E Sarah Smith, pesquisadora da Davis, descobriu que mesmo um dia muito quente acima de 43°C causa uma queda tanto no rendimento quanto na qualidade do tomate, custando ao produtor cerca de 1% de sua receita total.
“Não é como uma quebra de safra, não é um efeito enorme", diz Smith. "Mas quando você está na agricultura e operando com margens muito pequenas, cada perda se soma."
Está cada vez mais difícil encontrar soluções. Swett e Tom Turini, da UC Davis, estão trabalhando constantemente para ajudar os produtores a ficarem à frente dos problemas relacionados ao clima e às doenças. Uma ideia promissora era a “irrigação deficitária”.
Turini testou quanta água os produtores podem economizar reduzindo a quantidade ideal de água das plantas durante os últimos meses de crescimento, quando elas estão fortes e bem estabelecidas. Seus testes iniciais, realizados há cerca de uma década, pareciam promissores: os produtores poderiam dar a elas apenas metade do que davam antes e mantinham o rendimento geral quase o mesmo.
Ao longo dos anos, mais doenças e pragas se infiltraram nos campos de tomate, muitas vezes impulsionadas por invernos mais quentes. Agora, Turini está repetindo o experimento, já que os tomates estressados, com pouca água, parecem ser particularmente vulneráveis a pragas e doenças, assim como pessoas exaustas são mais suscetíveis a resfriados.
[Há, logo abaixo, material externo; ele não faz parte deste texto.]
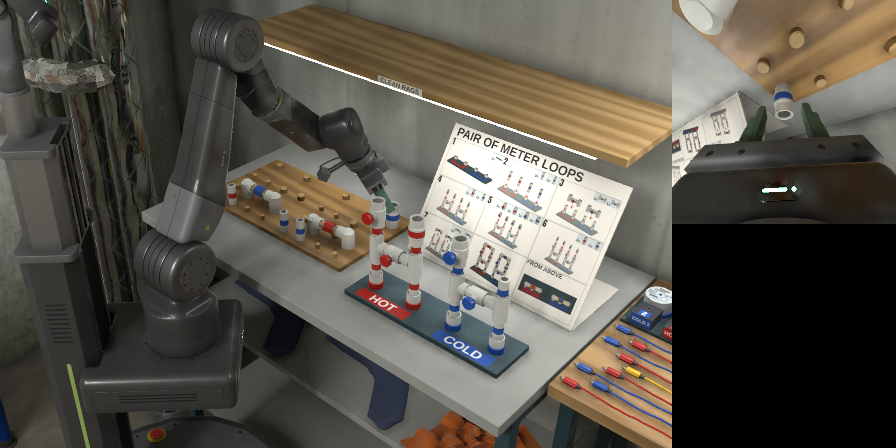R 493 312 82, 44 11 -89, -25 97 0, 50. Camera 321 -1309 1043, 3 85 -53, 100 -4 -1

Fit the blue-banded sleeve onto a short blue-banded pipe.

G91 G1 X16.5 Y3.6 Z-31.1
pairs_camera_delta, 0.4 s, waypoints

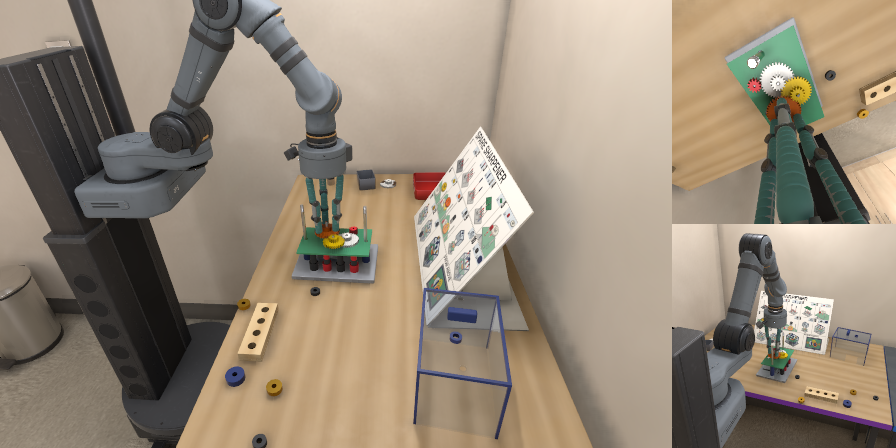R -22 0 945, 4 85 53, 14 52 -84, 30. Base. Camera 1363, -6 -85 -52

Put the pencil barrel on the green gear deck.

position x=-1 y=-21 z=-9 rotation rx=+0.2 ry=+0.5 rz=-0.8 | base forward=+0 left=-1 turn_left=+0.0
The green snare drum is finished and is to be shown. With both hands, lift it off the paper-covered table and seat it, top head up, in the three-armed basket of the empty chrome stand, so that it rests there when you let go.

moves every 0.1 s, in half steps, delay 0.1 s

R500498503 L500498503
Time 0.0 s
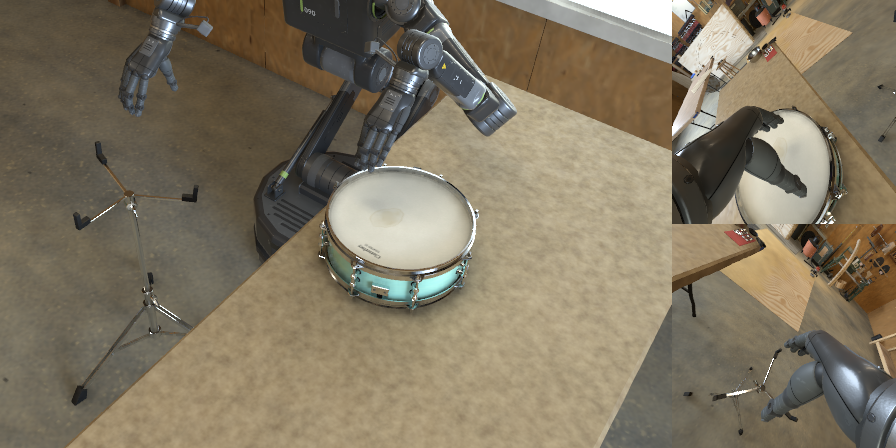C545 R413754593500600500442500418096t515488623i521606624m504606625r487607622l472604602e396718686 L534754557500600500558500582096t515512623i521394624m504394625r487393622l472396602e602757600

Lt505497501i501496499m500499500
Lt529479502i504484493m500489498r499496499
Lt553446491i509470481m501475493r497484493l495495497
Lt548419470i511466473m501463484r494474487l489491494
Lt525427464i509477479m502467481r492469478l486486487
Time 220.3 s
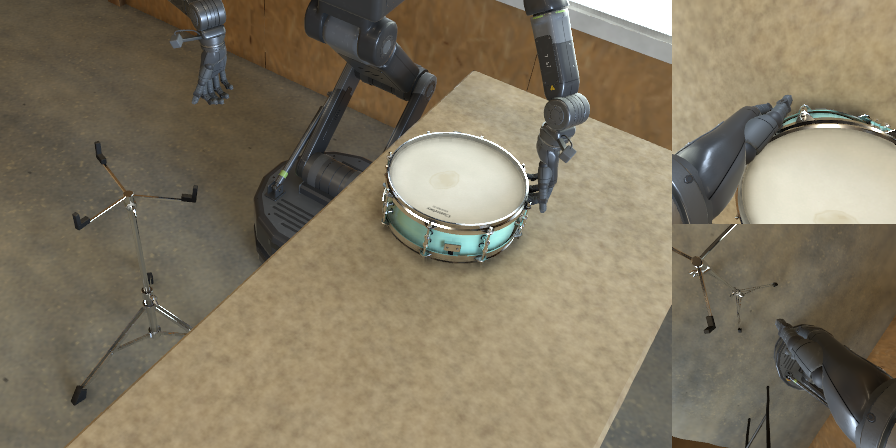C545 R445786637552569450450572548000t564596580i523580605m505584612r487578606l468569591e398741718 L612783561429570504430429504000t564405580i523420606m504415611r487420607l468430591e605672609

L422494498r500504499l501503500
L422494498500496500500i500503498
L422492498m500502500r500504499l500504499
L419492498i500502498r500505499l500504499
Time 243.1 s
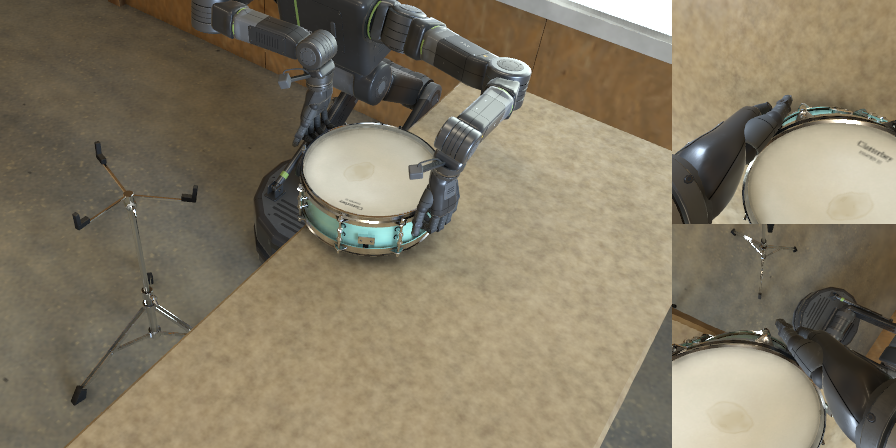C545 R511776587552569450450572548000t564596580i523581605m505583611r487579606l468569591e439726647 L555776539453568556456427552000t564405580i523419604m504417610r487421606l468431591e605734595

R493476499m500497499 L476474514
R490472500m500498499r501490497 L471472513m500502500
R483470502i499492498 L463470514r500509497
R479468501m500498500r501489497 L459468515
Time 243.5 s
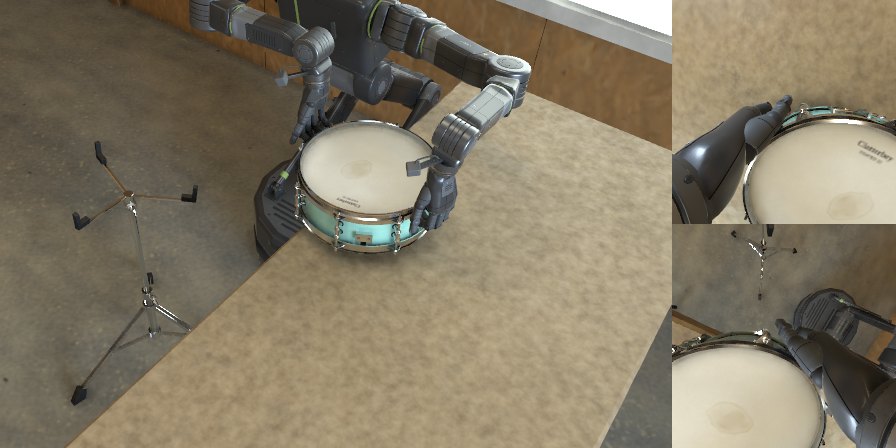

Ele se abaixa para examinar uma planta carregada de pequenos tomates verdes, duros como pedra. Eles foram plantados em julho, e Turini começará a cortar a água deles. Mas mesmo que ele descubra que o projeto de irrigação deficitário não funcionará, ainda haverá tomates crescendo em todo o Vale, só que em menor quantidade, conta o pesquisador. “A maneira como talvez tenhamos que economizar água agora significa crescer menos”, acrescenta.
É improvável que os cientistas encontrem novos avanços que tornem tomates totalmente à prova de clima e enviem os rendimentos às alturas – nada tão bem-sucedido a curto prazo quanto a mudança para a irrigação por gotejamento. Mas os geneticistas da UC Davis e de outros lugares estão trabalhando duro para criar um tomate mais resistente à seca, para combater doenças de forma mais eficaz e crescer com mais eficiência, obtendo mais ganhos. Enquanto isso, Swett acredita que “os agricultores são super criativos. Eles vão se adaptar. É apenas uma questão de saber se nós [o público] vamos pagar mais”, o suficiente para manter a indústria funcionando.
Suto, o pizzaiolo, está totalmente confiante. “As pessoas adoram pizza. Elas vão continuar comendo, não importa o que aconteça.”